1. An idler mechanism for a hydraulic device configured to be deployed in water of a swimming pool or spa, which water circulates under influence of a pump, comprising:

a. a housing (i) comprising (A) a first opening configured in use for fluid communication with the hydraulic device, (B) a second opening configured in use for fluid communication with means for causing fluid to flow to or from the hydraulic device, and (C) a third opening and (ii) defining in use a primary fluid flow path between the first and second openings;

b. a barrier configured in use to (i) be in contact with water of the swimming pool or spa and (ii) move between (A) a closed position in which water of the swimming pool or spa may not enter the third opening and (B) an at least partially open position in which water of the swimming pool or spa may enter the third opening; and

c. a latch for keeping the barrier in the closed position regardless of the rate of fluid flow in the primary flow path.

2. An idler mechanism according to claim 1 in which the barrier comprises a door.

3. An idler mechanism according to claim 1 further comprising a latch actuator.

4. An idler mechanism according to claim 3 further comprising a generator configured to supply electricity to the latch actuator.

5. An idler mechanism according to claim 4 in which the latch is configured to rotate.

6. An idler mechanism according to claim 1 in which the housing further comprises a first end at which the first opening is positioned and a second end at which the second opening is positioned.

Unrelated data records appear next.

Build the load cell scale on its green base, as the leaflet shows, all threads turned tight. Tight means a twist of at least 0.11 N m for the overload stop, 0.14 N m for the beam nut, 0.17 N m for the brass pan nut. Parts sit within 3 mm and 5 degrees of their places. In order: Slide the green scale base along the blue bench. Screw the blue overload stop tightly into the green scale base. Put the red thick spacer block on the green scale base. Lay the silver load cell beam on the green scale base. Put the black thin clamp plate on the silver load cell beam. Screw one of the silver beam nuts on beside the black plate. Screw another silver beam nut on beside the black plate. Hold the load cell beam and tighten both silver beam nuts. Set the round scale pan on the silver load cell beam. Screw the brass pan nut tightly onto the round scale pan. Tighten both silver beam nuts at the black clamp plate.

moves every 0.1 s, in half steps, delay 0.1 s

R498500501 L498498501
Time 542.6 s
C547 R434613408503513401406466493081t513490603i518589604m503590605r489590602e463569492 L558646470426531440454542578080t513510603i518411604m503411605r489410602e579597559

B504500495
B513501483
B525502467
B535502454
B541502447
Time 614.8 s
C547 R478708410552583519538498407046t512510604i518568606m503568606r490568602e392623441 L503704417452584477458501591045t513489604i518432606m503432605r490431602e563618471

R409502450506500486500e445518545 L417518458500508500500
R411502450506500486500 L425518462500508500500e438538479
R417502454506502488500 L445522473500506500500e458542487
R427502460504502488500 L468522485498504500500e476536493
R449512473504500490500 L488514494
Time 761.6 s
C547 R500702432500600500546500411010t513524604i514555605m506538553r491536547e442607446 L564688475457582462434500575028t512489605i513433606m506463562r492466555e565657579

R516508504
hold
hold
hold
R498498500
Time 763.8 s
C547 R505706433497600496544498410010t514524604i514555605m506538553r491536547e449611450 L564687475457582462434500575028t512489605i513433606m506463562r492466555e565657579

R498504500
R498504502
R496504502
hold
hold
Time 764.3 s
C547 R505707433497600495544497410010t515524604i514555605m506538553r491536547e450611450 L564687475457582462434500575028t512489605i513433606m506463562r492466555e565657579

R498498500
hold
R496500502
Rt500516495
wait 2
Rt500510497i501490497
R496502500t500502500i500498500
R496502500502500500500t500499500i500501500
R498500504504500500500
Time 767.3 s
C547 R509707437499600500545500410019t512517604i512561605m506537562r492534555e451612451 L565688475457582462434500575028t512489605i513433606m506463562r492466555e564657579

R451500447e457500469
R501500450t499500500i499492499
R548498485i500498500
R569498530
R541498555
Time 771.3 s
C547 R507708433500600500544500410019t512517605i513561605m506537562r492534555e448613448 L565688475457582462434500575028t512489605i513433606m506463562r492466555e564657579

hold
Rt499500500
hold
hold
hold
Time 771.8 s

7. A hydraulic cleaning system for a swimming pool or spa, comprising:

a. an automatic swimming pool cleaner configured for movement at least about a surface of the swimming pool or spa;

b. a pump configured to cause water to flow to or from the automatic swimming pool cleaner; and

c. an idler mechanism (i) in fluid communication with the pump and the automatic swimming pool cleaner, (ii) defining a primary fluid flow path, and (iii) comprising (A) a housing having a bypass inlet, (B) a barrier in communication with water of the swimming pool or spa, and (C) a latch for keeping the barrier in a closed position regardless of the rate of fluid flow in the primary fluid flow path so that water of the swimming pool or spa may not enter the housing through the bypass inlet.

8. A method of idling movement of an automatic swimming pool cleaner without disabling an associated pump, comprising:

a. positioning an idler mechanism in fluid communication with the pump and the automatic swimming pool cleaner, the idler mechanism defining a primary fluid flow path and comprising a latch for keeping a barrier in a closed position regardless of the rate of fluid flow in the primary fluid flow path;

b. operating the pump to cause water to flow to or from the automatic swimming pool cleaner so as to effect movement of the automatic swimming pool cleaner within a swimming pool or spa; and

c. automatically reconfiguring the idler mechanism so as to unlatch the barrier and allow the barrier to move to an at least partially open position, thereby ceasing the movement of the automatic swimming pool cleaner within the swimming pool or spa notwithstanding continued operation of the pump.

9. A method according to claim 8 in which (a) operating the pump causes water to flow through the automatic swimming pool cleaner at a first rate and (b) automatically reconfiguring the idler mechanism reduces water flow through the automatic swimming pool cleaner to less than the first rate.